Dan disinilah mereka sekarang, dikebun binatang sesuai permintaan dari kembar. Setelah puas melihat binatang dari dekat bahkan ada beberapa hewan yang diajak bermain, sekarang kembar sudah lapar.


"anak-anak kita makan dulu atau lanjut lagi ke hewan berikutnya"? tanya Daniel karena terlihat anak-anak masih sangat antusias.


"kita ke hewan berikutnya om"


"Loan Leon kita makan dulu, jangan karena seru lupa makan" tegas Yasinta membuat kedua anaknya langsung menurut.


"kita makan apa ma"


"kita makan seafood lagi, nanti om ganteng akan bawakan kesini" Daniel yang jawab


"asyik-asyik-asyik asyik" nyanyi mereka berdua


"senang banget kayanya" goda Daniel


"senang om, hari ini kita jalan-jalan ke kebun binatang, tadi udah beli ice-cream, sekarang makan seafood lagi, ya enaklah" tutur Loan


Daniel melirik Yasinta sepintas, tapi yang dilirik masih sama datar tanpa ekspresi.

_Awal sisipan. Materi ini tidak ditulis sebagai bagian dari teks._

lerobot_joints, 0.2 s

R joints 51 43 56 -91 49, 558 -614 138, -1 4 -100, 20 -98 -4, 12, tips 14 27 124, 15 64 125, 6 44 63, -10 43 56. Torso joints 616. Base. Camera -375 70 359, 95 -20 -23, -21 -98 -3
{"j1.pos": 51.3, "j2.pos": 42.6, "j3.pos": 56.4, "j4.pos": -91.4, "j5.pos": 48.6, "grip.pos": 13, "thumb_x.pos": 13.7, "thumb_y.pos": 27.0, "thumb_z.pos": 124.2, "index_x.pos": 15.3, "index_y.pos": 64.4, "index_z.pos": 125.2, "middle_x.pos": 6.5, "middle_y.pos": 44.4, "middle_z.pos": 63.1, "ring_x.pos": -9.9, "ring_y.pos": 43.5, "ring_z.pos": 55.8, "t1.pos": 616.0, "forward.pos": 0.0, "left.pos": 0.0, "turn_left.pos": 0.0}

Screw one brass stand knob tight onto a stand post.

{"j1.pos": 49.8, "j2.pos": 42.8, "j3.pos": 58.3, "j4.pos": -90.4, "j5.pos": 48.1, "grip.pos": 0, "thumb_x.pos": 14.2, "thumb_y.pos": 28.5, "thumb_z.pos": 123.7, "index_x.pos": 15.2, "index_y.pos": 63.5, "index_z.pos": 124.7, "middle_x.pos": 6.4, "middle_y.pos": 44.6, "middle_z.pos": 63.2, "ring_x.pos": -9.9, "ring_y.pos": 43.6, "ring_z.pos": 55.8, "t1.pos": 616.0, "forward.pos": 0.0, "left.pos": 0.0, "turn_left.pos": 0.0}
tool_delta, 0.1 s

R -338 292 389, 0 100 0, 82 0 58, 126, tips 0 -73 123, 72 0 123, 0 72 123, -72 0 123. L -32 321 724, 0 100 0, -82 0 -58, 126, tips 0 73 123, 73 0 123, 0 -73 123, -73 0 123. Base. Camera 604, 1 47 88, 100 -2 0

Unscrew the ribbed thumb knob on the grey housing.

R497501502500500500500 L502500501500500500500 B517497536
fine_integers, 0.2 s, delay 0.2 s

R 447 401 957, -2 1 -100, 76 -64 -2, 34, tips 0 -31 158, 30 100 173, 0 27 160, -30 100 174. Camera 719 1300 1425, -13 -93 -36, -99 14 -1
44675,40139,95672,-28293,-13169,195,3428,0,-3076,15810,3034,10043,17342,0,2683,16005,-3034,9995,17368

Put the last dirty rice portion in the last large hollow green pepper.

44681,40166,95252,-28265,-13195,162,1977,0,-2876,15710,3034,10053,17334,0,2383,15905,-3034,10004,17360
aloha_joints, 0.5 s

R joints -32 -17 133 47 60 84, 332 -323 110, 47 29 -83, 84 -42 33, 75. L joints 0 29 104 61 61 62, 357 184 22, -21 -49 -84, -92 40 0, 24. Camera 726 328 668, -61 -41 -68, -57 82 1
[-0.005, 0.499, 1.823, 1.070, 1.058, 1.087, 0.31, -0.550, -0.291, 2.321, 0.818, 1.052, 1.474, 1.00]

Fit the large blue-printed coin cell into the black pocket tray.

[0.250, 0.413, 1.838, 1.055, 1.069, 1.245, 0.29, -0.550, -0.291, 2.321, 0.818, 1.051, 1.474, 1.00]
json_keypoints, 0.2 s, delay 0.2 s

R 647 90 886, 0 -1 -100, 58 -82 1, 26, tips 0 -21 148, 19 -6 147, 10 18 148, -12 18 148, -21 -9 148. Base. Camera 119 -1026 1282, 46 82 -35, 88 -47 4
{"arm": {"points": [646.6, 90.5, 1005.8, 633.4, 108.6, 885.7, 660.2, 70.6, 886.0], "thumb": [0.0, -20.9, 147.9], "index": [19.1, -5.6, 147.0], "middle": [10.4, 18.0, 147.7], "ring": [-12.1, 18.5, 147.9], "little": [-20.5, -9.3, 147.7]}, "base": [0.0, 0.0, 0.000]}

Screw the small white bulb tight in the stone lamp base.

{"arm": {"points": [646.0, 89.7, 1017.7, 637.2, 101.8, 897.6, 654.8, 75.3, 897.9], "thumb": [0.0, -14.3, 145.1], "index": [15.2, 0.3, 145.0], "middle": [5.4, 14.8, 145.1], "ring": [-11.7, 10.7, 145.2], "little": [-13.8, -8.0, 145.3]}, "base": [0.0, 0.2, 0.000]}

"Anak-anak sebelum kita makan mau ke toilet ngga " tawar bi Imah


"iya bi, dari tadi Loan udah pengen pipis, tapi Loan tahan" ucapnya dengan mimik lucu


"ayo bibi anterin"


"come on bi"


Lalu mereka bertiga berjalan menuju toilet di pojok sebelah kiri.


"Iyas, boleh ngga kalau aku mulai cerita sama anak-anak kalau aku ayah mereka" tanya Daniel hati-hati.


Sejenak Yasinta terdiam dan sepertinya sedang berpikir tentang ucapan Daniel lalu akhirnya dia mengangguk.


"silahkan, tapi jangan tiba-tiba"


"iya, akan step bye step aku jelaskan" ucap Daniel.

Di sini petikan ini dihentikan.